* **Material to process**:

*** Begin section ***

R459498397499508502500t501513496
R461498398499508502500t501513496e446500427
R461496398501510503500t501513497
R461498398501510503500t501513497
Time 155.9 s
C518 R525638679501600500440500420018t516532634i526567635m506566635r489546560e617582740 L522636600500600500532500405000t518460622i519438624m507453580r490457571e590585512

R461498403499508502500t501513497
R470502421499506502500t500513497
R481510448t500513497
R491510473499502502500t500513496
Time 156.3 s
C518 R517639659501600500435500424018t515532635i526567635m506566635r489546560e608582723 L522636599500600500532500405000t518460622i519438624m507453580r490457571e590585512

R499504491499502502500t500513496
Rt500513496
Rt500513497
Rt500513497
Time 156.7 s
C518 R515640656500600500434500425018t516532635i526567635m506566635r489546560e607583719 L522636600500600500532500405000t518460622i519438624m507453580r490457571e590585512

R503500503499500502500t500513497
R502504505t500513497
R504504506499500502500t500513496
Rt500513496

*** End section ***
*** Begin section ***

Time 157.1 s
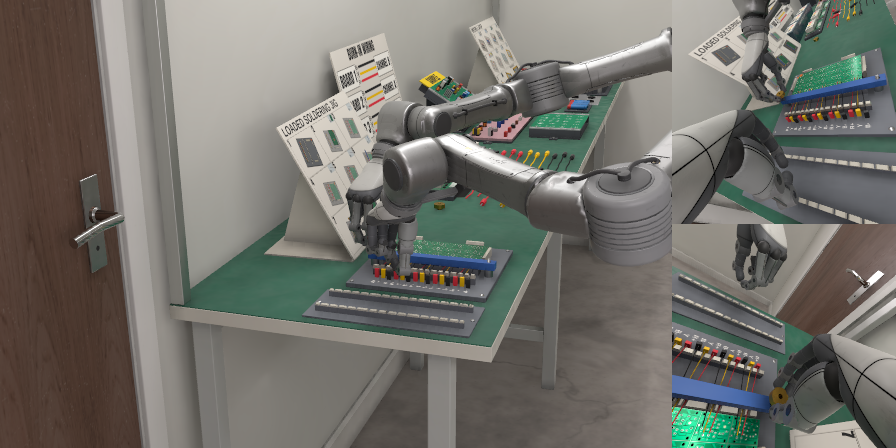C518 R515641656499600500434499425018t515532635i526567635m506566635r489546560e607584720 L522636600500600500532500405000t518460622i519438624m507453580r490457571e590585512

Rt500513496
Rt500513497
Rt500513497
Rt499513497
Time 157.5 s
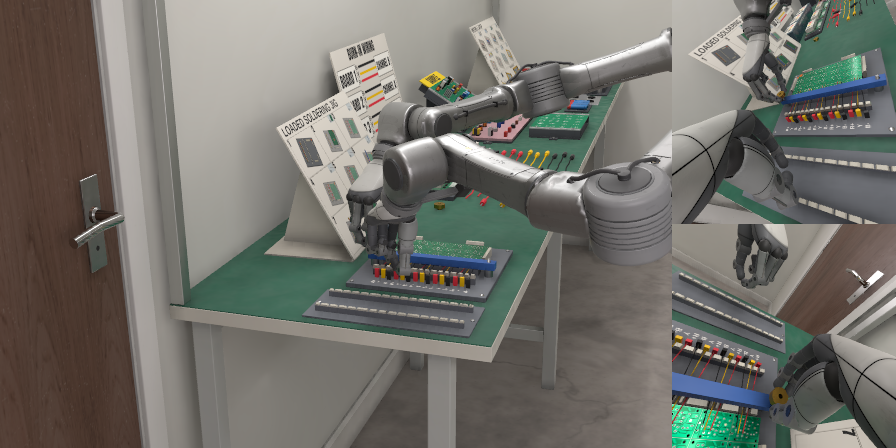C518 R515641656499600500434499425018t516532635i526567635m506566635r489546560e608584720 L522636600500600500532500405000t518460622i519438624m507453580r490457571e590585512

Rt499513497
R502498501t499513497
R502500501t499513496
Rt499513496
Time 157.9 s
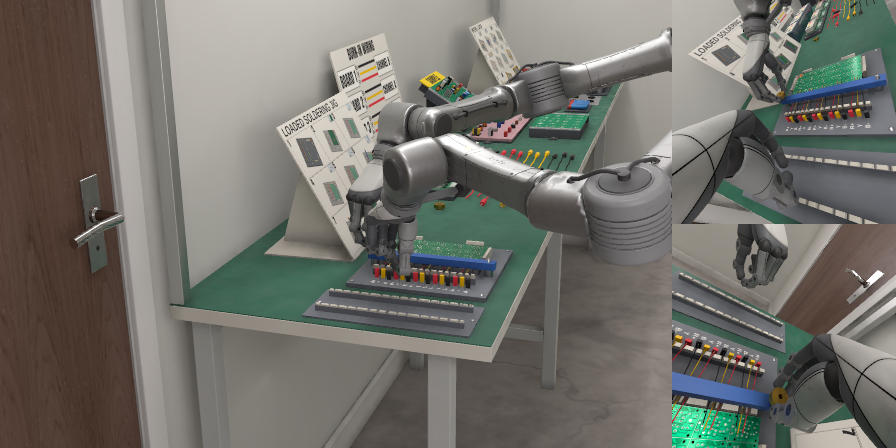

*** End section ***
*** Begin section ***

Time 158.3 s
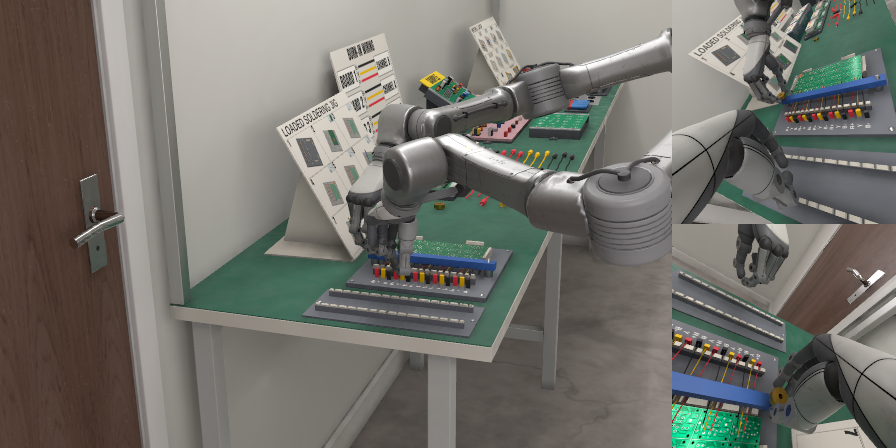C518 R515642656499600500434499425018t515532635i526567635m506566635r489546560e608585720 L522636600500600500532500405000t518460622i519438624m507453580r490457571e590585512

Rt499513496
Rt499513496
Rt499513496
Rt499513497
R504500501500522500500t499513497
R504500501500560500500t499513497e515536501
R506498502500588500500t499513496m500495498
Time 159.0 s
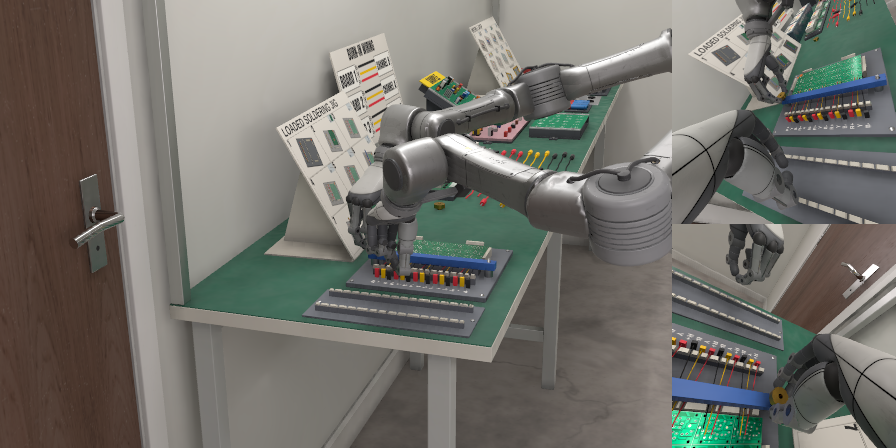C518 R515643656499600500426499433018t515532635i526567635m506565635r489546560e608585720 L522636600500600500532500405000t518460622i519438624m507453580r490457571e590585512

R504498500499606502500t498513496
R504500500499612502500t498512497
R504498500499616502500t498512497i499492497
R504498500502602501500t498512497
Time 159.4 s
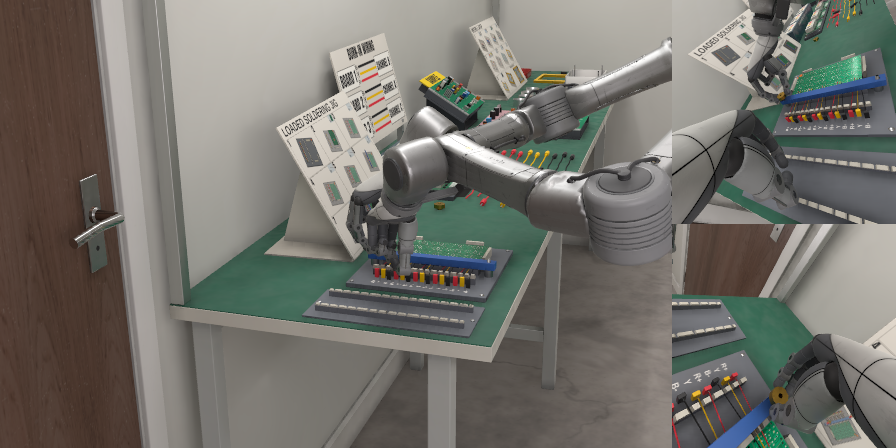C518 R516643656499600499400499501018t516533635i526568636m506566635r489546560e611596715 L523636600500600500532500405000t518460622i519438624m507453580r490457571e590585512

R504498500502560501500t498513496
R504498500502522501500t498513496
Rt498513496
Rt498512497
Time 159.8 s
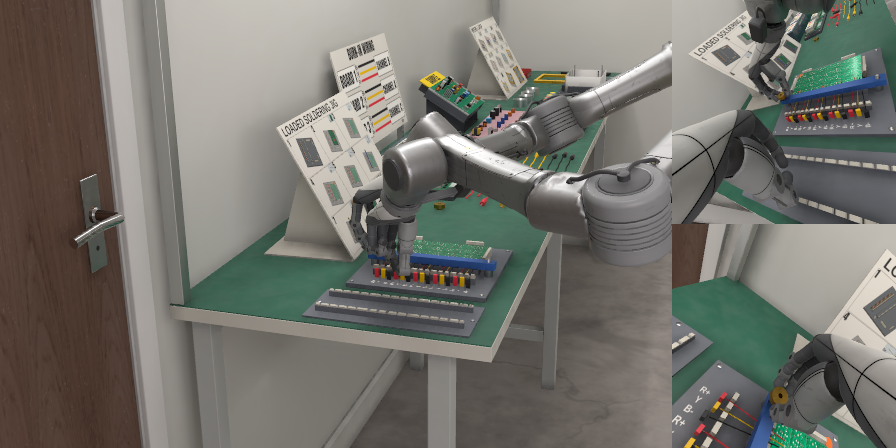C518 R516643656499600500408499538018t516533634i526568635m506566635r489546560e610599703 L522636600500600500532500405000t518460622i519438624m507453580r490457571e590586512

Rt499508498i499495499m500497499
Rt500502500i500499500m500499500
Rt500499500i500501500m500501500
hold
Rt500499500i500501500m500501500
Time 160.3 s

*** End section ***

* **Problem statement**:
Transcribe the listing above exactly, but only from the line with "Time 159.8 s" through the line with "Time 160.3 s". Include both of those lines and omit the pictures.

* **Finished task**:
Time 159.8 s
C518 R516643656499600500408499538018t516533634i526568635m506566635r489546560e610599703 L522636600500600500532500405000t518460622i519438624m507453580r490457571e590586512

Rt499508498i499495499m500497499
Rt500502500i500499500m500499500
Rt500499500i500501500m500501500
hold
Rt500499500i500501500m500501500
Time 160.3 s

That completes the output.